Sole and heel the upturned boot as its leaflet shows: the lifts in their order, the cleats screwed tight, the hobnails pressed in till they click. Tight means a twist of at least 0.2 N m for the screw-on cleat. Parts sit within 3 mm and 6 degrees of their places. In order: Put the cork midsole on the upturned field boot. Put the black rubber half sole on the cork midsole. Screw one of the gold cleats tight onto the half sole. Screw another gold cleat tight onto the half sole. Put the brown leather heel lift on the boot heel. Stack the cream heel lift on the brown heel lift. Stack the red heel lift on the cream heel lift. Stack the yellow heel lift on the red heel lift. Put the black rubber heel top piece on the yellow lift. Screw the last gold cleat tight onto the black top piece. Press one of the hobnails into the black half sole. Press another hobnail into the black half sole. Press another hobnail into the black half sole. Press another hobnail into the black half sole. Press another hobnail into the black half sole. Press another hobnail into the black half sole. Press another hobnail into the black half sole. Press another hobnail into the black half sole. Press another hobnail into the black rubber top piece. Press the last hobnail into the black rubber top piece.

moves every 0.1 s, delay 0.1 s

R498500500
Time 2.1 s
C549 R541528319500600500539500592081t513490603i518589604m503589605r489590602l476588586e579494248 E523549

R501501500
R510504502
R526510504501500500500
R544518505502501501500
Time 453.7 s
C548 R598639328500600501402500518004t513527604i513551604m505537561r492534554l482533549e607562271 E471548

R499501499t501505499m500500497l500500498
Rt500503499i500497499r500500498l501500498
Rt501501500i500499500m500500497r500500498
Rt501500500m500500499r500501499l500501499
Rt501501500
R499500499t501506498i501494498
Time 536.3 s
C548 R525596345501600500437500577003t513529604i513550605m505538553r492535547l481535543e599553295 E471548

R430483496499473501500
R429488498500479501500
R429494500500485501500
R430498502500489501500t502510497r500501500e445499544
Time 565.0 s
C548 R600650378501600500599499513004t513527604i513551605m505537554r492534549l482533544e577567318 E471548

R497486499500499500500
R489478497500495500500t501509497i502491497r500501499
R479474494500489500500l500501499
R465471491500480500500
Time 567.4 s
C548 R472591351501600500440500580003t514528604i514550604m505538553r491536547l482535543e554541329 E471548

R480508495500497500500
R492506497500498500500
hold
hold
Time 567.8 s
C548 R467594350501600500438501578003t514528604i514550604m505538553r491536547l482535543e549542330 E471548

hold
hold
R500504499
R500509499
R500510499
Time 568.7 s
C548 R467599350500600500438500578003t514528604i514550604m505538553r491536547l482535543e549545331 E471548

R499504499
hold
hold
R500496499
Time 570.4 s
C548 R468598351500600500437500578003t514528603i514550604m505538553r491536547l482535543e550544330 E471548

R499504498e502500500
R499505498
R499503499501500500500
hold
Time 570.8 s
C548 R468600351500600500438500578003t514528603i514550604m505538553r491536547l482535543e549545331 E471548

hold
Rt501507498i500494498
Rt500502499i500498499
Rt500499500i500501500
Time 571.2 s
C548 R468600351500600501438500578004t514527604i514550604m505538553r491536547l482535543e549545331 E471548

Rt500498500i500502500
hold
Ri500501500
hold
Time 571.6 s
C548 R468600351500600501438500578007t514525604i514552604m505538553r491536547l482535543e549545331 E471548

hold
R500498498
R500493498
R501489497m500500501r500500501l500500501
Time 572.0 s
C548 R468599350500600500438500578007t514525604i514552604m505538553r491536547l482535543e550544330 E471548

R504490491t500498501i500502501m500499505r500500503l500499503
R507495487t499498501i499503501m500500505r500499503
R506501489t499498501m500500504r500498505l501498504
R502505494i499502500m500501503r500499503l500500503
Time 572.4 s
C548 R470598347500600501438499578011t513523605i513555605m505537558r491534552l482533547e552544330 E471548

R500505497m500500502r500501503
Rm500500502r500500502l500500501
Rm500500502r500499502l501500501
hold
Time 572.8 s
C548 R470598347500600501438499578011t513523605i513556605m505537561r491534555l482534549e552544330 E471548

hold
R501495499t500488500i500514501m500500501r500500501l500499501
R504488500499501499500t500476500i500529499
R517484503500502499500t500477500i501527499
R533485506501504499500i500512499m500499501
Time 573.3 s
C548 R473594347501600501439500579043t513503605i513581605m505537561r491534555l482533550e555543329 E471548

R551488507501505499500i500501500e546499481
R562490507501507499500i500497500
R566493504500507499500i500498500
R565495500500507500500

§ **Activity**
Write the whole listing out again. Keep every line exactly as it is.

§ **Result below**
Sole and heel the upturned boot as its leaflet shows: the lifts in their order, the cleats screwed tight, the hobnails pressed in till they click. Tight means a twist of at least 0.2 N m for the screw-on cleat. Parts sit within 3 mm and 6 degrees of their places. In order: Put the cork midsole on the upturned field boot. Put the black rubber half sole on the cork midsole. Screw one of the gold cleats tight onto the half sole. Screw another gold cleat tight onto the half sole. Put the brown leather heel lift on the boot heel. Stack the cream heel lift on the brown heel lift. Stack the red heel lift on the cream heel lift. Stack the yellow heel lift on the red heel lift. Put the black rubber heel top piece on the yellow lift. Screw the last gold cleat tight onto the black top piece. Press one of the hobnails into the black half sole. Press another hobnail into the black half sole. Press another hobnail into the black half sole. Press another hobnail into the black half sole. Press another hobnail into the black half sole. Press another hobnail into the black half sole. Press another hobnail into the black half sole. Press another hobnail into the black half sole. Press another hobnail into the black rubber top piece. Press the last hobnail into the black rubber top piece.

moves every 0.1 s, delay 0.1 s

R498500500
Time 2.1 s
C549 R541528319500600500539500592081t513490603i518589604m503589605r489590602l476588586e579494248 E523549

R501501500
R510504502
R526510504501500500500
R544518505502501501500
Time 453.7 s
C548 R598639328500600501402500518004t513527604i513551604m505537561r492534554l482533549e607562271 E471548

R499501499t501505499m500500497l500500498
Rt500503499i500497499r500500498l501500498
Rt501501500i500499500m500500497r500500498
Rt501500500m500500499r500501499l500501499
Rt501501500
R499500499t501506498i501494498
Time 536.3 s
C548 R525596345501600500437500577003t513529604i513550605m505538553r492535547l481535543e599553295 E471548

R430483496499473501500
R429488498500479501500
R429494500500485501500
R430498502500489501500t502510497r500501500e445499544
Time 565.0 s
C548 R600650378501600500599499513004t513527604i513551605m505537554r492534549l482533544e577567318 E471548

R497486499500499500500
R489478497500495500500t501509497i502491497r500501499
R479474494500489500500l500501499
R465471491500480500500
Time 567.4 s
C548 R472591351501600500440500580003t514528604i514550604m505538553r491536547l482535543e554541329 E471548

R480508495500497500500
R492506497500498500500
hold
hold
Time 567.8 s
C548 R467594350501600500438501578003t514528604i514550604m505538553r491536547l482535543e549542330 E471548

hold
hold
R500504499
R500509499
R500510499
Time 568.7 s
C548 R467599350500600500438500578003t514528604i514550604m505538553r491536547l482535543e549545331 E471548

R499504499
hold
hold
R500496499
Time 570.4 s
C548 R468598351500600500437500578003t514528603i514550604m505538553r491536547l482535543e550544330 E471548

R499504498e502500500
R499505498
R499503499501500500500
hold
Time 570.8 s
C548 R468600351500600500438500578003t514528603i514550604m505538553r491536547l482535543e549545331 E471548

hold
Rt501507498i500494498
Rt500502499i500498499
Rt500499500i500501500
Time 571.2 s
C548 R468600351500600501438500578004t514527604i514550604m505538553r491536547l482535543e549545331 E471548

Rt500498500i500502500
hold
Ri500501500
hold
Time 571.6 s
C548 R468600351500600501438500578007t514525604i514552604m505538553r491536547l482535543e549545331 E471548

hold
R500498498
R500493498
R501489497m500500501r500500501l500500501
Time 572.0 s
C548 R468599350500600500438500578007t514525604i514552604m505538553r491536547l482535543e550544330 E471548

R504490491t500498501i500502501m500499505r500500503l500499503
R507495487t499498501i499503501m500500505r500499503
R506501489t499498501m500500504r500498505l501498504
R502505494i499502500m500501503r500499503l500500503
Time 572.4 s
C548 R470598347500600501438499578011t513523605i513555605m505537558r491534552l482533547e552544330 E471548

R500505497m500500502r500501503
Rm500500502r500500502l500500501
Rm500500502r500499502l501500501
hold
Time 572.8 s
C548 R470598347500600501438499578011t513523605i513556605m505537561r491534555l482534549e552544330 E471548

hold
R501495499t500488500i500514501m500500501r500500501l500499501
R504488500499501499500t500476500i500529499
R517484503500502499500t500477500i501527499
R533485506501504499500i500512499m500499501
Time 573.3 s
C548 R473594347501600501439500579043t513503605i513581605m505537561r491534555l482533550e555543329 E471548

R551488507501505499500i500501500e546499481
R562490507501507499500i500497500
R566493504500507499500i500498500
R565495500500507500500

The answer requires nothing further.